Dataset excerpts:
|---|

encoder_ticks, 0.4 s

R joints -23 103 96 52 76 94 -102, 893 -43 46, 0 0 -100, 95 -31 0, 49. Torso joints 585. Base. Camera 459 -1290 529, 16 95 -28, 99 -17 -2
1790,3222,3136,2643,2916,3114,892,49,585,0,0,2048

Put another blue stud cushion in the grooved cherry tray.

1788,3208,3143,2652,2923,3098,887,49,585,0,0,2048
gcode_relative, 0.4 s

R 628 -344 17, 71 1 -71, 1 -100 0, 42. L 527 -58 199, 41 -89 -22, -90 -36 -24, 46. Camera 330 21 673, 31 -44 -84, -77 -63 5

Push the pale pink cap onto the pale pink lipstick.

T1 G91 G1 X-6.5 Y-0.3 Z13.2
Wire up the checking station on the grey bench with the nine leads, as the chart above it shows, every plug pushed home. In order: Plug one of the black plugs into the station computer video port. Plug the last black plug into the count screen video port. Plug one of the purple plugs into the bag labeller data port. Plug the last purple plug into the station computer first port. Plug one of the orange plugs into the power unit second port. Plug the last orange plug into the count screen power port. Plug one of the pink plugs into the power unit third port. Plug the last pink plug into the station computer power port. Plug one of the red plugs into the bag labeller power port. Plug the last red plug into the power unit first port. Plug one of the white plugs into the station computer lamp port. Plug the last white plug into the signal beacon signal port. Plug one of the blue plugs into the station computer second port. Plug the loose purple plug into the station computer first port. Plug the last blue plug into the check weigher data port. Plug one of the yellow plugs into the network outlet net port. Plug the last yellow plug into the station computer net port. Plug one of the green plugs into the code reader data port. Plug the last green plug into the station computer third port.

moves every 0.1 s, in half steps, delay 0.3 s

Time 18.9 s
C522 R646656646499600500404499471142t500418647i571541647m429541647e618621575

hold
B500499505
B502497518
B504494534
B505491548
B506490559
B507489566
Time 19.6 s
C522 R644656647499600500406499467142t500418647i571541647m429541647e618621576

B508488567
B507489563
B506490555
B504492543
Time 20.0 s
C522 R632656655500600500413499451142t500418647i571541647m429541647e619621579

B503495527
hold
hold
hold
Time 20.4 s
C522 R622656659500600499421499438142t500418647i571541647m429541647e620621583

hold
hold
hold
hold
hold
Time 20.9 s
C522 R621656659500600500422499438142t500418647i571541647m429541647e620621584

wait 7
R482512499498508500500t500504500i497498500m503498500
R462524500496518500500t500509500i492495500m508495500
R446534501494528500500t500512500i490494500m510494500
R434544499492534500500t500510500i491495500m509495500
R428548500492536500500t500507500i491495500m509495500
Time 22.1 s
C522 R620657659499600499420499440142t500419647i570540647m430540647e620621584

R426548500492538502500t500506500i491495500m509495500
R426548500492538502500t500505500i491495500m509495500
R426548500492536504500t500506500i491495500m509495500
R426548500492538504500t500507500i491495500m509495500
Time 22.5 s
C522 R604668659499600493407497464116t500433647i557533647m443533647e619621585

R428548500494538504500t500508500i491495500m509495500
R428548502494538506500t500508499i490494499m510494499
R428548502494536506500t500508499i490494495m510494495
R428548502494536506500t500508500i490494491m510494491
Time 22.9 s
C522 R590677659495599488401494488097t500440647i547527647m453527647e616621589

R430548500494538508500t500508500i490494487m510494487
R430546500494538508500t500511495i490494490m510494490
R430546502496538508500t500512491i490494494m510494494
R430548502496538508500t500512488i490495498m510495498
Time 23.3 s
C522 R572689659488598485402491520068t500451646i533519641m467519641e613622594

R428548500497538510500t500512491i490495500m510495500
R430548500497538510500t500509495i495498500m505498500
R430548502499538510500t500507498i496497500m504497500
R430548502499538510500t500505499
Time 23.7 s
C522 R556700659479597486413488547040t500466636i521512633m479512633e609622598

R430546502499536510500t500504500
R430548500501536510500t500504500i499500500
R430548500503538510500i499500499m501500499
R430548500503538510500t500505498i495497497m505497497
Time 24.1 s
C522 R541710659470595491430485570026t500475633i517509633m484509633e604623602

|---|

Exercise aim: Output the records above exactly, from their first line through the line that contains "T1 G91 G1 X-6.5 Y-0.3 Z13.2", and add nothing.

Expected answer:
encoder_ticks, 0.4 s

R joints -23 103 96 52 76 94 -102, 893 -43 46, 0 0 -100, 95 -31 0, 49. Torso joints 585. Base. Camera 459 -1290 529, 16 95 -28, 99 -17 -2
1790,3222,3136,2643,2916,3114,892,49,585,0,0,2048

Put another blue stud cushion in the grooved cherry tray.

1788,3208,3143,2652,2923,3098,887,49,585,0,0,2048
gcode_relative, 0.4 s

R 628 -344 17, 71 1 -71, 1 -100 0, 42. L 527 -58 199, 41 -89 -22, -90 -36 -24, 46. Camera 330 21 673, 31 -44 -84, -77 -63 5

Push the pale pink cap onto the pale pink lipstick.

T1 G91 G1 X-6.5 Y-0.3 Z13.2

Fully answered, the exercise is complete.